11. März 2013 | von Redaktion

Mitarbeiter, die während der Arbeit viel lernen, sind gut für die Innovationskraft eines Unternehmens. Dies zeigt die Untersuchung „Learning and innovation in enterprises“, die im Auftrag des Europäischen Zentrums für die Förderung der Berufsbildung (Cedefop) in 28 europäischen Staaten durchgeführt wurde. Die Studie untersuchte die Fragen: Welche Verbindungen gibt es zwischen Arbeitsumgebung, Lernen, Weiterbildung und Innovation am Arbeitsplatz? Wie kann die Arbeitsumgebung das Lernen und die Innovationsfähigkeit unterstützen?

Die Forschenden des Instituts für Innovation und Technik (iit) der VDI/VDE Innovation und Technik GmbH und des Forschungsinstituts für Bildungs- und Sozialökonomie (FiBS) fanden heraus, dass lernfreundliche Arbeitsplätze in Unternehmen die Innovationsfähigkeit ganzer Volkswirtschaften fördern.

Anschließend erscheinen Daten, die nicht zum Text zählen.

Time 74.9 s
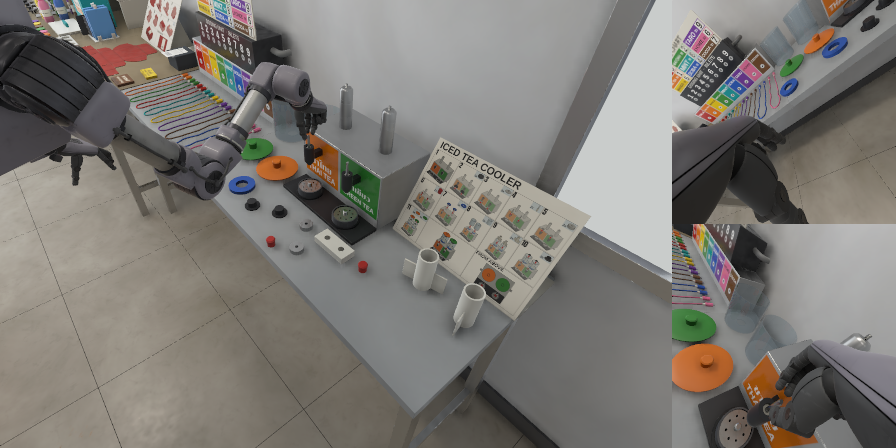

Konkret heisst das: Ein Arbeitsumfeld, in dem die Beschäftigten mehr Autonomie haben und komplexere Aufgaben gestellt bekommen, führt zu einer intensiveren Zusammenarbeit im Team, einer stärker auf Weiterbildung und Innovation ausgerichteten Unternehmenskultur, einer verstärkten Bereitschaft zum Lernen sowie einer besseren Aufnahmefähigkeit und damit zu mehr Innovationsfähigkeit im Unternehmen. Darüber hinaus fördert eine solche lernfreundliche Arbeitsumgebung das individuelle Lernen. Dies wiederum verbessert bei den Arbeitnehmern die Fähigkeit, am Innovationsprozess teilzunehmen und ihn zu beschleunigen.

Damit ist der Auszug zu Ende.